Cette confrontation mémorielle autour de la Nakba traduit naturellement l’impasse politique actuelle où aucune perspective de paix ne se dessine, alors que la colonisation israélienne se poursuit en Cisjordanie et que le Hamas n’a pas abrogé sa charte qui prêche la destruction de « l’entité sioniste », même si certains leaders du mouvement islamiste s’en sont distancés. L’affrontement mémoriel est rendu plus aigu par la profonde asymétrie géostratégique entre la puissance de l’armée israélienne et la faiblesse militaire des Palestiniens. Face à une situation militaire et politique bloquée, l’affrontement mémoriel devient un enjeu central.

La sémantique et les symboles, armes de combat

Dans ce climat délétère, la sémantique et les symboles restent plus que jamais des armes de combat, tant Yom Atsmaout que la Nakba demeurent les marqueurs essentiels respectivement de l’identité israélienne et palestinienne. Le mot de « Nakba » – « catastrophe » – renvoie à celui de « Shoah », qui en hébreu, signifie lui aussi « catastrophe », mais pour évoquer l’extermination des juifs d’Europe par les nazis. Extermination qui selon une étude israélienne est niée par 40% des arabes israéliens. Alors que pour les juifs israéliens, le génocide perpétré par les nazis constitue l’une des justifications de l’évidente nécessité d’un Etat juif comme refuge. Quant au sionisme, il est vu dans l’historiographie classique israélienne comme un mouvement de libération nationale, alors qu’il est décrit par l’historiographie palestinienne comme une idéologie colonialiste, voir raciste.

Dès les années 1980, le courant des « nouveaux historiens » israéliens (Tom Seguev, Ilan Pappe, Benny Morris…), à partir des archives israéliennes et britanniques, ont remis en cause l’historiographie traditionnelle israélienne, montrant comment des centaines de milliers de Palestiniens en 1948 ont été poussés à partir, fuyant les combats, mais aussi poussés par des méthodes d’intimidation et par la force. Une ONG israélienne, Zochrot, répertorie les destructions et spoliations des Palestiniens subis en 1948. Selon un sondage de 2008 réalisés auprès de juifs Israéliens, 47% considèrent qu’en 1948, « les juifs ont joué un rôle dans la Nakba ». Est-ce pour cette raison que le gouvernement israélien en 2014 a mis l’accent sur l’exode des juifs des pays arabes comme contre-point à la Nakba ? La Knesset a ainsi adopté la loi qui rappelle « la déportation des Juifs des terres arabes et d’Iran ». De fait, la quasi-totalité des juifs du monde arabe (856.000 selon les autorités israéliennes) ont, eux aussi, été forcés de quitter leur terre natale, la plupart, en abandonnant leurs biens.

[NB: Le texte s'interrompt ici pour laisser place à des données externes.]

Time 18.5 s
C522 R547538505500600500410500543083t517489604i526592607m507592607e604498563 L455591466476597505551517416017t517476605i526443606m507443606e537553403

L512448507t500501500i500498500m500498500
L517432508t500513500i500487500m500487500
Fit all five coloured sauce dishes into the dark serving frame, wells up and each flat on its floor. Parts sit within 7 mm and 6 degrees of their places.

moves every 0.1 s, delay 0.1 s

Sans processus de paix, la bataille mémorielle ne peut que s’intensifier. Pour les autorités israéliennes comme palestiniennes, la légitimité de leur cause se trouve encore et toujours dans une rhétorique victimaire. L’année prochaine marquera un demi-siècle d’occupation de la Cisjordanie et de Gaza et gageons que la guerre des récits s’aiguisera encore.